Service design – taking the guesswork out of behaviour change

Capita’s Joel Bailey looks at how service design helps improve user experiences.

Joel Bailey at last year's Service Design Global Conference
Joel Bailey at last year’s Service Design Global Conference

The core endeavour of service design is to orchestrate user experiences regardless of which channel is used, or what the purpose of engagement with an organisation is.

Expectations for seamless, low-effort user experiences continue to rise as developments in technology infiltrate everyday life and anytime, anywhere, any-channel access becomes the norm.  

Pairing user experience with service design creates perfect conditions for influencing profitable user behaviours. Applying a diverse toolbox of design practice including, information, brand, interface  UX  and, more recently,  behavioural design helps customers adopt new behaviours that benefit themselves and the organisation.

I’m often challenged with helping clients achieve tough behaviour-change goals. Whether it is providing guarantees to the BBC to increase TV Licence payments, or supporting O2 to shift customer contact behaviours from the call-centres towards self-service.

The role of service design in these challenges is to identify the barriers holding customers back from the desired behaviour, and design interventions that overcome them. This approach removes a lot of guesswork from the design process.

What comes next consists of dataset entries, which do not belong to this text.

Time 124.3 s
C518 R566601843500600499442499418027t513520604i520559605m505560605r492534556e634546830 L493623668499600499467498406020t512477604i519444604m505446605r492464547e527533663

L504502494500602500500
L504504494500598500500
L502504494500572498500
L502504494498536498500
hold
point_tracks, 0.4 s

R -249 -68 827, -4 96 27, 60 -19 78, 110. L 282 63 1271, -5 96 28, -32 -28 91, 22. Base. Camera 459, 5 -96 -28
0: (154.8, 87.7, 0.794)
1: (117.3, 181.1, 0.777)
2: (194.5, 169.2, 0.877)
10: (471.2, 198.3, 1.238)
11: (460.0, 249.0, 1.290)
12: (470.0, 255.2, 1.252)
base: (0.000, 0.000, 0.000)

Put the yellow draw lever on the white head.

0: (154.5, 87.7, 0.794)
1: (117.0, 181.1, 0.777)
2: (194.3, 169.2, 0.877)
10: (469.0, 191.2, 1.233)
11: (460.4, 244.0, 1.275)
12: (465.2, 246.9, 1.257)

For example, Capita administers the Teachers’ Pensions scheme, one of the largest pension funds in the UK. One of our core promises was to support an important change in behaviour – encouraging teachers to actively plan for their retirement and understand the value of their pension.

We undertook research into the design of the scheme which revealed a range of barriers to this desired behaviour. The goal of the sign-up process was to complete and close the application, rather than educate individuals; the important messages on the website weren’t easy to find, and the annual statement wasn’t easy to decipher, nor did it encourage individuals to consider their retirement options. This resulted in high-effort customer experiences that didn’t support the desired change in behaviour.

We validated this research through quantitative surveys and data analysis, to the point that the leadership team was confident about the need to invest in a service redesign.

It’s worth breaking out some of the core principles of service design to illustrate the point:

  • Co-design – the design work was routinely tested with teachers, employers and staff to ensure it was authentic and valid in its direction – and to ensure it would be used as expected. If something didn’t work, we would tweak it.
  • Operational collaboration – the team worked hand-in-hand with operational teams to co-produce the outputs. The human resources team adjusted agent training, the web team re-wrote almost all online content, the call centre team adjusted average handling times to enable new customer conversations. These changes all contributed to the behaviour change.
  • Human-centred – the team spent as much time thinking about the irrational and emotional aspects of the customer experience as the practical ones. The seemingly obvious learning that teachers respond better to the concept of ‘retirement’, rather than ‘pensions’, was a key turning point for the design work.
  • Governance – the team developed a set of ‘customer promises’, aligned to brand values, to govern every channel and and point of engagement, to overcome the tendency for silos to operate under its own assumptions about what was important to the customer – a factor that often contributed to ‘death by a thousand cuts’.

All of this work addressed that initial goal – to take the guesswork out of behaviour change and encourage teachers to engage more with the pension process.

Service design challenged assumptions about what teachers wanted and believed, and provided evidence that led to a new style of service delivery.

Joel Bailey is director of service design at Capita.